Vicki Romig, a chemistry and physics teacher at Glenelg High School, is helping produce proteins used in AIDS research. Natalie Meyers, a life sciences teacher at Clarksville Middle School, is studying the way the bacteria that causes Rocky Mountain spotted fever enters the bloodstream.

While many of their colleagues are enjoying more leisurely pursuits, six science teachers from Howard County public schools are spending much of their summer on the cutting edge of medical and biomedical research in laboratories at two area universities.

When they return to their classrooms, the teachers will bring with them knowledge of research and techniques at the forefront of science. They'll also bring fresh perspectives on their work.

"You're not stagnating in the classroom," Romig said. "You're able to keep up with what's going on . . . and bring it back to the kids."

That is one of the chief goals of the Science Teacher Enhancement Program (STEP) run by the University of Maryland at Baltimore and University of Maryland Baltimore County. Through the program, teachers from Howard County, Baltimore County and the city of Baltimore will do seven weeks of research for three consecutive summers. The teachers -- 16 in all -- work closely with a professor-mentor involved in a particular research project.
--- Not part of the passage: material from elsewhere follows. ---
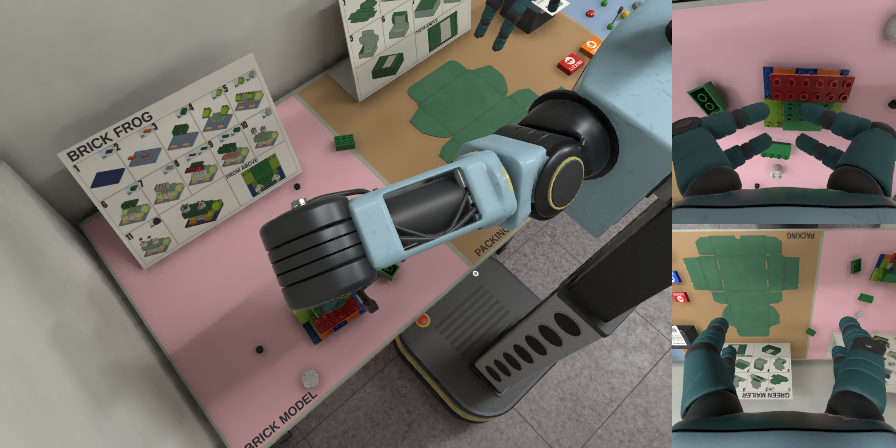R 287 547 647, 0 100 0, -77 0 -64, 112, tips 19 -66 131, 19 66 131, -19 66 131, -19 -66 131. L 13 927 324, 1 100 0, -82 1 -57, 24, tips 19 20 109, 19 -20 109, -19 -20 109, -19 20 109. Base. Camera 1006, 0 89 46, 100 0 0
The program, funded by the National Science Foundation, is designed to change the dusty "cookbook approach" to public school laboratory science, said Jordan Warnick, the professor of pharmacology and experimental therapeutics at the University of Maryland at Baltimore who founded the STEP program three years ago.

Science education "has gone downhill," partly because many teachers are out of touch with their subjects, basing lessons on textbooks alone, Warnick said, adding, "Ninety-five percent of science teachers do not have practical knowledge of the subjects they teach."

As part of her fellowship, Romig is getting a glimpse of immunology and microbiology at an AIDS laboratory at the university at Baltimore's medical school. Her assignment involves injecting protein into an insect cell membrane, a process that eventually produces a form of pure protein called GP160 that is used in AIDS research. The process is important, Romig said, because the pure protein is so expensive, costing hundreds of dollars for a few drops.

Karen Folk, a science teacher at Herring Run Middle School in Baltimore, is studying the relationship between an irregular form of breathing called "periodic breathing" and Sudden Infant Death Syndrome. "In the past, I would just tell them how these things are," she said of her students. "Now I can give them personal, concrete examples."

Warnick said that in previous years he noticed a positive change in teachers returning to the classroom after taking part in STEP. "Their whole outlook and thought processes had changed," he said. "The process of an experiment and how they went about it was more important than actually finishing it."

"Every science teacher should have an experience like this," Romig said. "To know where the information they teach is coming from -- not just a book."